By Brian Kroll, VP Sales & Strategic Accounts, Adtaxi
Digital marketing has grown immensely from its early days, revolutionizing the automotive industry and transforming dealers’ relationships to their customers. Still, despite these many changes, one question has remained the same – how do you prove that your marketing efforts are leading to increased sales?
The truth is that attribution isn’t one size fits all. It is a complex formula with many variables depending on your industry, audience, strategy, and goals.
When it comes to automotive dealers, it’s particularly important to understand what strategies influenced a sale and what can be optimized to improve results.
Foundations: Set Up for Success
Meaningful attribution relies on solid foundation work. First, define your audience. Begin by asking yourself the three big questions: who do you want to reach, what do you want to tell them, and what do you want them to do? The answers to these questions form the baseline of effective campaign targeting – not only helping to optimize your campaign for your specific goals and budget, but also enabling you to gauge and fine-tune attribution.
Second, understand which marketing methods your dealership is utilizing, and consider the differences in how users interact with each one along their path to purchase.
Third, decide what success means for you. A vehicle sale is the ultimate goal, but there are “micro-conversions” along the way that may also be useful – Site Visits, Search Results Page Visits, Vehicle Display Page views, and Hours and Directions page views are all good candidates here.
Choose your Attribution Model
An attribution model will organize your campaign data into a clear path to the sale, giving appropriate credit to various touchpoints along the way. The question is, which attribution model best fits your needs?
There are five main models to choose from: last interaction, first interaction, linear attribution, position-based, and time decay. Each model awards different amounts of credit based on where the touchpoint lies along the path to purchase, and the best choice will depend on your goals.
Vehicle purchases are a longer buying cycle that features over 24 touchpoints before purchase, with the majority of those touchpoints occurring on digital platforms. Due to the longer and more complex path to purchase seen with automotive purchases, dealers will likely find success in linear or position-based models. A linear model is a straightforward way to award equal credit for all touchpoints by crediting each one equally from beginning to end. Position-based models are similar, but grant extra credit to specific touchpoints along the purchase path that you may decide are the most important – such as the first interaction and the one that immediately precedes the sale.
Prove the Value of Top of Funnel Campaigns
Digital marketers know the value of branding, but quantifying that value can be challenging. Effectively evaluating the effectiveness of awareness and branding campaigns requires three key considerations; valuing clicks and impressions, accounting in reporting differences across various platforms, and patience.
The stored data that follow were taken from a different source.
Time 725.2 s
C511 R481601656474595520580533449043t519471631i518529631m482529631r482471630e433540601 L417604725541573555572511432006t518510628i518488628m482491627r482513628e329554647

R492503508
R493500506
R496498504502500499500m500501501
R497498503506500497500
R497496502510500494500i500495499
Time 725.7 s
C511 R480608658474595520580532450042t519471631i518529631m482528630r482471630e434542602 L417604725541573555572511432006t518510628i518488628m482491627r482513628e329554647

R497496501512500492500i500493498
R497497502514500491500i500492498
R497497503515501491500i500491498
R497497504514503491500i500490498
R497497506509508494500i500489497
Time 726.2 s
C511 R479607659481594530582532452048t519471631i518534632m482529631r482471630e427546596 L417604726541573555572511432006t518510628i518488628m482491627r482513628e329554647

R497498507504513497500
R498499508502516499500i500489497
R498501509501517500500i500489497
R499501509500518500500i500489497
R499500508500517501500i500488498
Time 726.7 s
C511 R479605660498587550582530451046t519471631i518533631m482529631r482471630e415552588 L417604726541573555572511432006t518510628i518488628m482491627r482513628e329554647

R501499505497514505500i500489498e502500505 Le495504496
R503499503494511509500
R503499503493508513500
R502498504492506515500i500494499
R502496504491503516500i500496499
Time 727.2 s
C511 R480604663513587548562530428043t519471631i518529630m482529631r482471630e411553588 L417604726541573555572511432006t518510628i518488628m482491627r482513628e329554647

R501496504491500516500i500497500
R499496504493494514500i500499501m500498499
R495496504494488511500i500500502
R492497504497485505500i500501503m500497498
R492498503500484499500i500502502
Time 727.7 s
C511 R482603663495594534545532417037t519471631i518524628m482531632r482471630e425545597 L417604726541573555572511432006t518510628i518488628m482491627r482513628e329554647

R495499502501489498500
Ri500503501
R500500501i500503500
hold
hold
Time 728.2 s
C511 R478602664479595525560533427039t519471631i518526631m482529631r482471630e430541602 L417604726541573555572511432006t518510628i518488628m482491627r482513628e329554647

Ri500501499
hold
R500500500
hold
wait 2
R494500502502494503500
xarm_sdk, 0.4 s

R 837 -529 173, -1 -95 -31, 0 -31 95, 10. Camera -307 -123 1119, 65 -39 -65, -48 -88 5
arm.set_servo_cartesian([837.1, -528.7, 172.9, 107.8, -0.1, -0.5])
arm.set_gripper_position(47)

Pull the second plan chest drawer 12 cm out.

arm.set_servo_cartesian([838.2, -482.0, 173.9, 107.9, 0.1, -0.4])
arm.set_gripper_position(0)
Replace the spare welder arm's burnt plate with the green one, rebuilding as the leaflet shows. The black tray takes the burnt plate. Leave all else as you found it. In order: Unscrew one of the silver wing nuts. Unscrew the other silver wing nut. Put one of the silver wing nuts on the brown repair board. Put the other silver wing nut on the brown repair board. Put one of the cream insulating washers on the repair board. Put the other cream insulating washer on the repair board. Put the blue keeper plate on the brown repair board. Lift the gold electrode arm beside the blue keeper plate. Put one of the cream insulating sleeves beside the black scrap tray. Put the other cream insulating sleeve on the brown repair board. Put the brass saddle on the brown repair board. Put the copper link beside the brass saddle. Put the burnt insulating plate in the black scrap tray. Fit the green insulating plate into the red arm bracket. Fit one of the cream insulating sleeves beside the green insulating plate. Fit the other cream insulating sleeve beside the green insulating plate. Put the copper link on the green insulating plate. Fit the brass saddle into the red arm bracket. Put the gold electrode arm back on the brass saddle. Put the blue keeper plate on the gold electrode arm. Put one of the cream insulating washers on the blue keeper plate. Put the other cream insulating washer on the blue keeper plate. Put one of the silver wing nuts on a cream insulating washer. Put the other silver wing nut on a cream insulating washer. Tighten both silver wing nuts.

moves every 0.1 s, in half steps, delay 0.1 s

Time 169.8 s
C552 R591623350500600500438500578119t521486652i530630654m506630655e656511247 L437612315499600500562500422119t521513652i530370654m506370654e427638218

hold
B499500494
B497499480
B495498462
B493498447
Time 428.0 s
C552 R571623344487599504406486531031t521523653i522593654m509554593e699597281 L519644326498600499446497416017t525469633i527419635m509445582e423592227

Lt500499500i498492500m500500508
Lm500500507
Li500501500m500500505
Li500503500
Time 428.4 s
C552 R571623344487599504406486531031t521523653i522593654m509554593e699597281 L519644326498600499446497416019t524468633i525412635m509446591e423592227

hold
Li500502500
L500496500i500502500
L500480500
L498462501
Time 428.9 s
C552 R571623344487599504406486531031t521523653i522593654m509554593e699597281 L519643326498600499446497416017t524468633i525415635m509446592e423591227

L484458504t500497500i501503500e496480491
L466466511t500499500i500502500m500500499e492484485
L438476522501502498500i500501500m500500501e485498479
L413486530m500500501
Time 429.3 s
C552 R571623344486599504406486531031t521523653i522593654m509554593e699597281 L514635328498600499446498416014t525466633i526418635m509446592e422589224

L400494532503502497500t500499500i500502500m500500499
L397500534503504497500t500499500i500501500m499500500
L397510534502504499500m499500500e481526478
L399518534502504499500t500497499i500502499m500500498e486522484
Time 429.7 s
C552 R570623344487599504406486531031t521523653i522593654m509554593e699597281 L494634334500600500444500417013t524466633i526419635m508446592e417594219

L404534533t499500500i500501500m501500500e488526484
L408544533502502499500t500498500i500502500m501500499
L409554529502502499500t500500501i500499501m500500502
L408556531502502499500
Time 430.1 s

First, make sure that your analysis is yes, accounting for clicks, but not ignoring valuable data on impressions. Not all digital advertising is meant to generate a direct click on an advertisement. Many platforms allow for tracking when impressions are shown to a customer and produce a buying action later on after viewing that impression. Tracking and analyzing both, along with how impressions and clicks interact, is paramount.
Second, understand the differences in how each digital platform treats attribution. For example, Google has a maximum 90-day window and a solely last interaction attribution model, whereas Facebook has a maximum 28-day window and allows for either last click or impression-based attribution. If your buying cycle length does not easily match platforms’ reporting parameters, you may not be getting the full story on your top of funnel efforts. Working to reconcile the multiple marketing platforms that your dealership uses and accounting for the quirks of each can be daunting but essential.
Lastly, wait it out. Gather a full purchase cycle’s worth of data, plus an analysis of impressions and not just clicks, and you have everything you need to piece together a clear picture of how your upper funnel efforts are impacting the funnel further down.
Optimize your Budget Based on Attribution
Once collected, the data on the touchpoints along your customer’s path to purchase can also help further optimize your campaign and budget. With numerous touch points playing key roles in an auto shopper’s journey, be patient, and value the assist from each step. As your campaign progresses, continue to make incremental tweaks to your budget allocation, targeting, and tactics, then assess the effect on the overall campaign. Remember, small corrections are critical. You don’t want to over-correct and drive your marketing off the road.
In closing, the path to marketing attribution is a complex one, but it need not be out of reach. The most potent weapon in your arsenal will be the patience to craft a robust and data-driven campaign upfront, to implement a tailored attribution model, and to read your results with accuracy and adaptability.
Following these steps, not only will you have the resources you need to prove your efforts, but you will gain the ability to continuously improve your campaigns, steadily increasing their effectiveness over time.
ARTICLE BY Brian Kroll
Brian Kroll is Adtaxi’s VP sales & strategic accounts. He joined the company in 2011 and developed Adtaxi’s Original Quantum Optimization Algorithm.